Zatem na szybkim okrążeniu i szczególnie poprawiając się pod koniec Q2, Fernando Alonso (Alpine) skrzyżowały ścieżki z a Sebastian Vettel (Aston Martin) w zwolnionym tempie na początku tury 10, ostatniej części obwodu.
Wyraźnie zawstydzony Hiszpan nie był w stanie poprawić swojego czasu i dlatego drzwi do Q3 zamknęły się przed nim. Wściekły Fernando Alonso nie zawahał się wyrazić przez radio swojego niezadowolenia po zdarzeniu, co logicznie rzecz biorąc zostało zbadane przez kierownictwo wyścigu.
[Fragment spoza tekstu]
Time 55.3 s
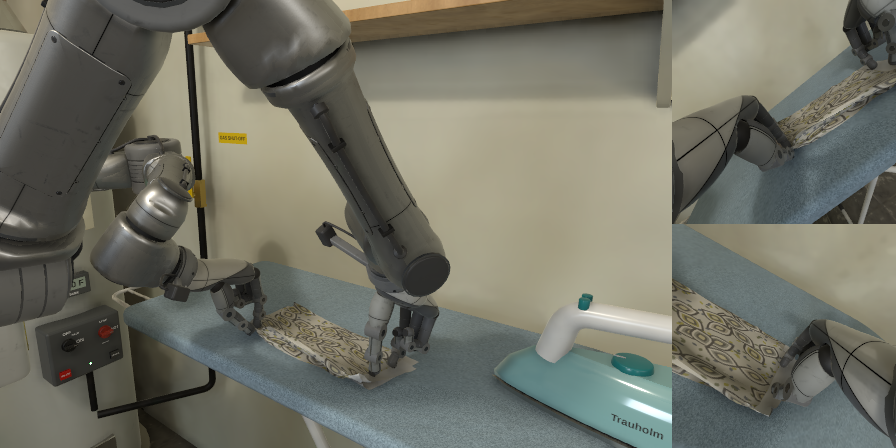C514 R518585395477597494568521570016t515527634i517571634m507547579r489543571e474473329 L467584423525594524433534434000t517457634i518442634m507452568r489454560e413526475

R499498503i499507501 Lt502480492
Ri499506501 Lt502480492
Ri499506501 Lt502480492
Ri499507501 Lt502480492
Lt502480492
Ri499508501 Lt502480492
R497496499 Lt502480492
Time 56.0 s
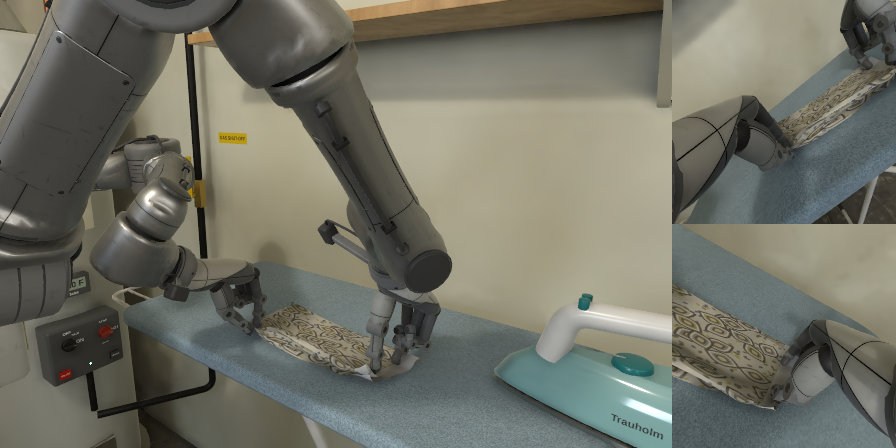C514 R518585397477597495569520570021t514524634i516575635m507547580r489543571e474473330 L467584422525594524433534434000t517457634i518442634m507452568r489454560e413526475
Ten ostatni po konsultacjach wydał werdykt w sprawie Sebastiana Vettela. Złapany przez patrol, Niemiec otrzymał karę trzech miejsc na starcie Grand Prix Austrii w tę niedzielę, podobnie jak miało to miejsce w przypadku Yuki tsunoda (Alfa Tauryń) uznany za winnego tego samego czynu w dniu Valtteri Bottas (Mercedes) w poprzedni weekend.
Sebastian Vettel, ósmy w tabeli czasu pracy, wystartuje z jedenastej pozycji. Kara jest zatem korzystna dla George’a Russella (Williams), Lance Stroll (Aston Martin) i Carlos Sainz (Ferrari), którzy wystartują odpowiednio z 8., 9. i 10. miejsca.
Ponadto odebrano mu jeden punkt, zwiększając jego całkowitą liczbę punktów do 6 w ciągu dwunastu miesięcy.